Читаем Роксолана. Великолепный век султана Сулеймана полностью

Лежала в постели, будто повисла над пропастью. Вокруг – ничего. Пустота. Немые, безмолвные миры валились на нее, и мрачные пороги поднимались перед ее затуманившимся взором.

Султанские врачи отступали в отчаянии. Сулейман не отходил от умирающей, он был готов, может, ценой собственной жизни дать жизнь Роксолане, но смерть не принимала обмена[281].

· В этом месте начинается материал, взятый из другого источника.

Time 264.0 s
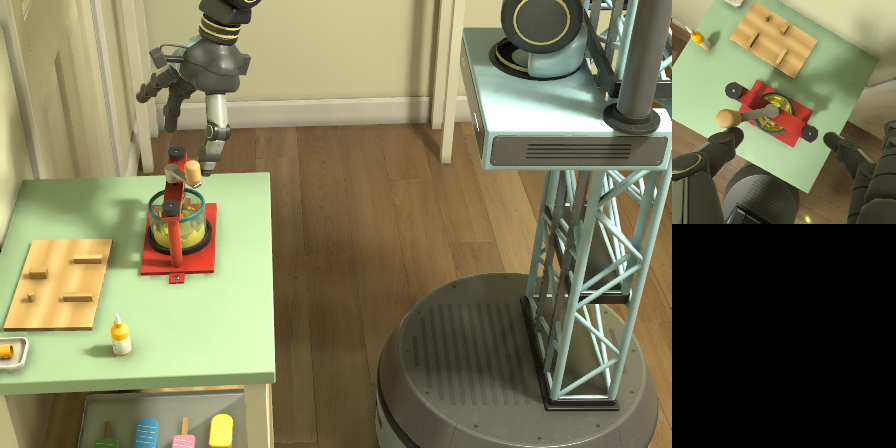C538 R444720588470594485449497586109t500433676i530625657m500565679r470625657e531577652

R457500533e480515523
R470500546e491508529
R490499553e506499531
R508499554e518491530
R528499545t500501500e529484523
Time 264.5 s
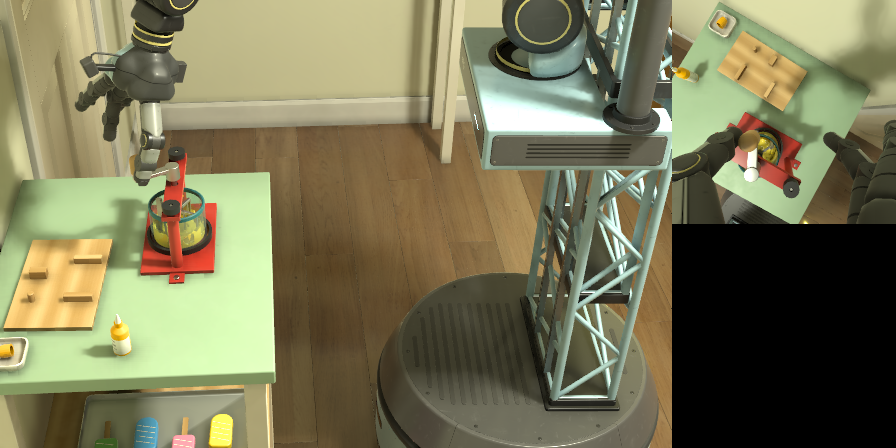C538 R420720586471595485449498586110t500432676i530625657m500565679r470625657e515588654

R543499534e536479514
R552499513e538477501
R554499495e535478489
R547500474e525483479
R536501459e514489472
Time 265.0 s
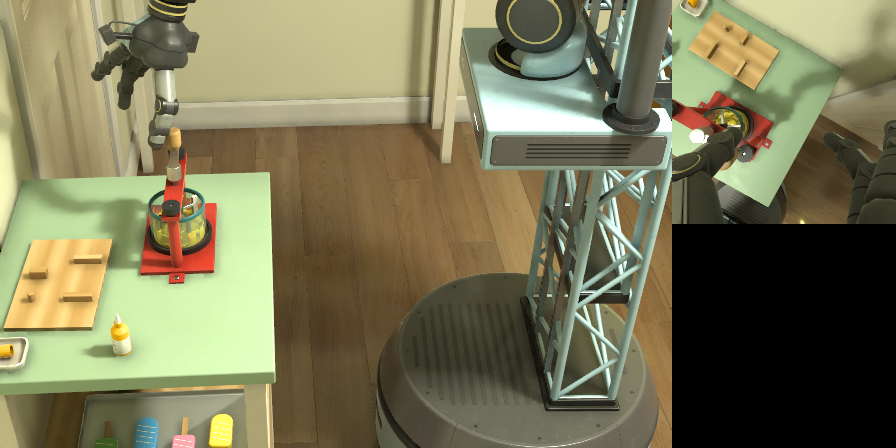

Завоевал полмира, а терял самого дорогого человека и был бессилен предотвратить смерть!

Сидел возле нее на низеньком ложе, смотрел на это единственно дорогое тело, на грудь, плечи, колени, гладил волосы, взглядом ласкал лицо и капризные губы, и каждое даже мысленное прикосновение к этому шелковистому телу вызывало в нем забытую дрожь. И хотя давно уже не было полного насыщения жизнью, а лишь призрачная оболочка ее, но, как и прежде, звучал у него в ушах ее милый голос, и память упорно отыскивала молодую страсть. Он вспоминал ее объятия, ее поцелуи, ее шепот, ее уста, запах волос, прикосновения ладоней и тяжко плакал.

«Ты вознесешься на небо, вознесешься! – лихорадочно повторял он. – И я за тобой! Я знаю об этом давно, верил и верю ныне…»

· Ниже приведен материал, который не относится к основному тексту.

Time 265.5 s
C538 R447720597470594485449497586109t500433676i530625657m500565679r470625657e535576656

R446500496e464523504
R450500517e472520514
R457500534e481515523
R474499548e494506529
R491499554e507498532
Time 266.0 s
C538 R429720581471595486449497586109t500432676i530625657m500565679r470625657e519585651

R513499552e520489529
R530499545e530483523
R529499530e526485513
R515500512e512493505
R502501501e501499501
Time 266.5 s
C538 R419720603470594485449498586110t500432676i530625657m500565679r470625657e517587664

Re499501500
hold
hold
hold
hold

Он еще надеялся на чудо, надеялся, что это неповторимое легкое тело возродится, и чело посветлеет, и уста капризно улыбнутся, и нежные руки ласково прикоснутся к его шершавым щекам, и ему снова будет легко, радостно и прекрасно, словно на небе.

А Роксолана хотя и чувствовала его присутствие, но была такой бессильной, что не могла даже сказать султану о своей ненависти к нему. Радовалась, что наконец между ними наступили отношения, не подвластные никакому насилию. Освобождалась из-под гнета. Наконец была свободна, наконец! Никого не хотела ни видеть, ни слышать. Просился Рустем. Наверное, боялся, что со смертью хасеки снова будет отстранен от должности садразама. Не пустила. Михримах хотела навестить мать – нет! Селим еще, наверное, не знал о том, что мать умирает, а если бы и знал, то вряд ли сдвинулся с места, из своей Манисы. Пусть сидит, ждет своего султанства! Прогнала бы от себя и Сулеймана, если бы были силы, но берегла их остатки для воспоминаний и последних мыслей.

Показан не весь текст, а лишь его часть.